Фрейя долго обдумывала, стоит ли ей напрашиваться в эту поездку, — может, она должна оставаться рядом с Софией на случай, если той понадобится помощь, — но другой способ выяснить причину странного сходства между дневником и научной статьей ей в голову не приходил. Однако девушку удивило, с каким воодушевлением откликнулась на эту идею София, которая тут же снабдила ее датскими путеводителями с пометками на полях обо всех лучших художественных музеях Копенгагена, а также обзвонила нескольких друзей семьи Алстед, проживающих в датской столице, чтобы составить для нее список текущих выставок. Хотя было неприятно об этом думать, но Фрейя гадала, уж не означает ли этот энтузиазм, что София была бы не прочь передохнуть от ее заботливого присутствия.
— Вряд ли в этом есть необходимость, — сказал в ответ Питер, закрывая телефон и засовывая его в карман.
— Почему нет? Я имею такое же право поехать туда, как и ты, — воинственно повысила голос Фрейя, пытаясь скрыть свое разочарование его реакцией.
В этот момент сквозь щель в двери полился поток почты. Фрейя быстро шагнула вперед и наклонилась, чтобы собрать с пола охапку журналов, рекламных листков и конвертов. Затем она стала поспешно их перебирать, пока не отыскала долгожданное письмо. Да! Вот оно: в конверте из высококачественной почтовой бумаги кремового цвета, по размеру несколько меньше, чем деловое, адресовано ей. Его прибытие именно в этот момент, когда Питер рядом, не могло быть более удачным по времени, даже если бы она все спланировала.
Фрейя театрально вскрыла конверт при помощи специального ножа, который София держала на тумбочке в прихожей.
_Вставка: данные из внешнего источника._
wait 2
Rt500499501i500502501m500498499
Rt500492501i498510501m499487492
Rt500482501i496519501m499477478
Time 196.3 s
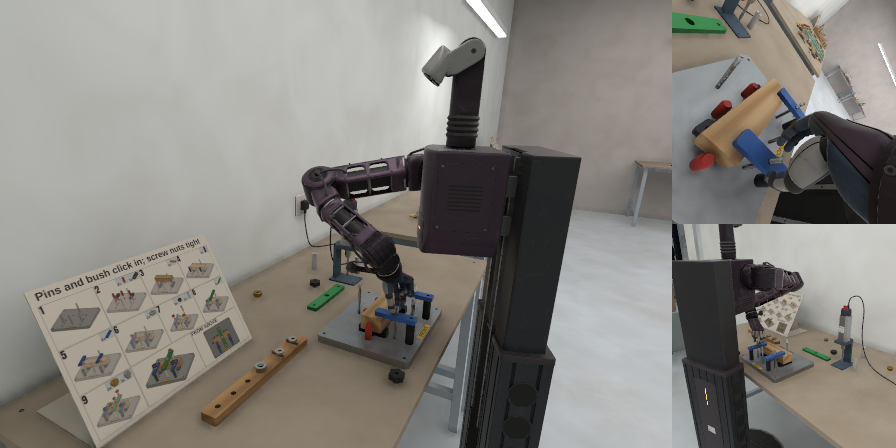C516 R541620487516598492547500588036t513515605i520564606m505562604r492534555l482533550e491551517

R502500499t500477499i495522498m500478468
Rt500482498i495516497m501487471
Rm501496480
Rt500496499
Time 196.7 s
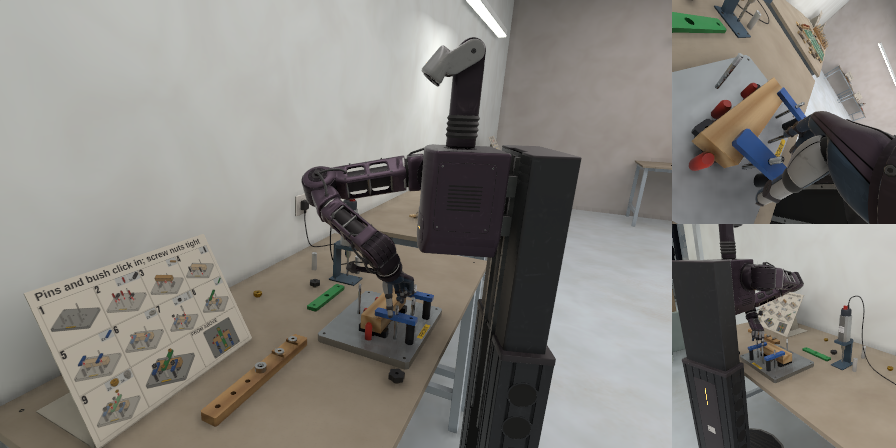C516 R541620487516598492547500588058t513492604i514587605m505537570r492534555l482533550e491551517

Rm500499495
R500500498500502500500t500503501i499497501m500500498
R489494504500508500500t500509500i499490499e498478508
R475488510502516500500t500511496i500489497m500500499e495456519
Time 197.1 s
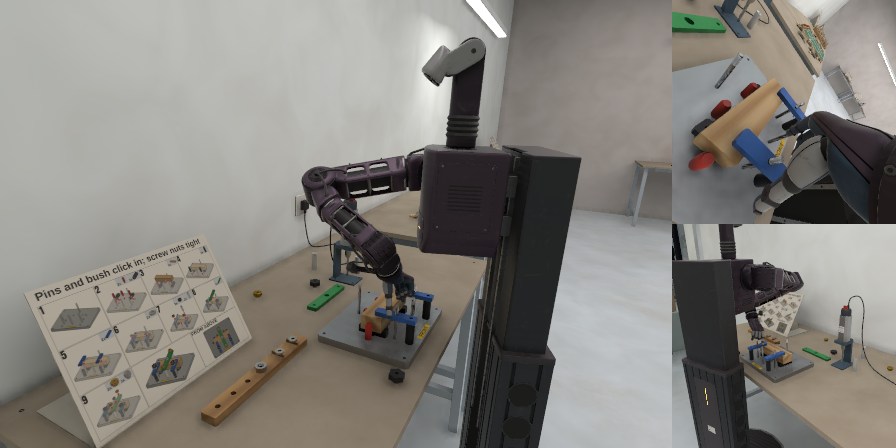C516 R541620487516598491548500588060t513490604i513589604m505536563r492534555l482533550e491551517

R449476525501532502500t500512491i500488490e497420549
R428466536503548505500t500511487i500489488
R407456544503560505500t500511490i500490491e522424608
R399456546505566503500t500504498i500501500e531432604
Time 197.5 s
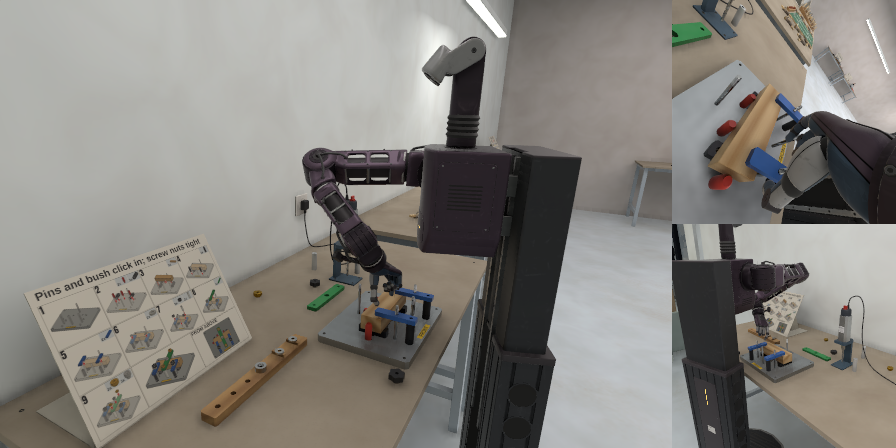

— Посмотрим, как ты запоешь, когда увидишь это! — заявила она, жестом показывая Питеру, чтобы он отступил.
Ей хотелось насладиться моментом, к тому же нужно было выиграть некоторое время, чтобы бегло просмотреть содержимое письма. Питер стоял в той позе, которую обычно принимал, когда приходилось терпеливо потакать женским капризам. А настроение Фрейи подскочило, как только она прочитала ответ из Копенгагена.
— Оно не длинное, но по существу, — сообщила она коллеге. — В нем говорится лишь следующее: «Я встречусь с Вами, когда Вы приедете в Копенгаген. Мой офис открыт с трех до пяти по будним дням, кроме понедельника. М. Холден». Так ты все еще считаешь, что мне нет смысла ехать?
Питеру понадобилось какое-то время, чтобы осознать смысл услышанного.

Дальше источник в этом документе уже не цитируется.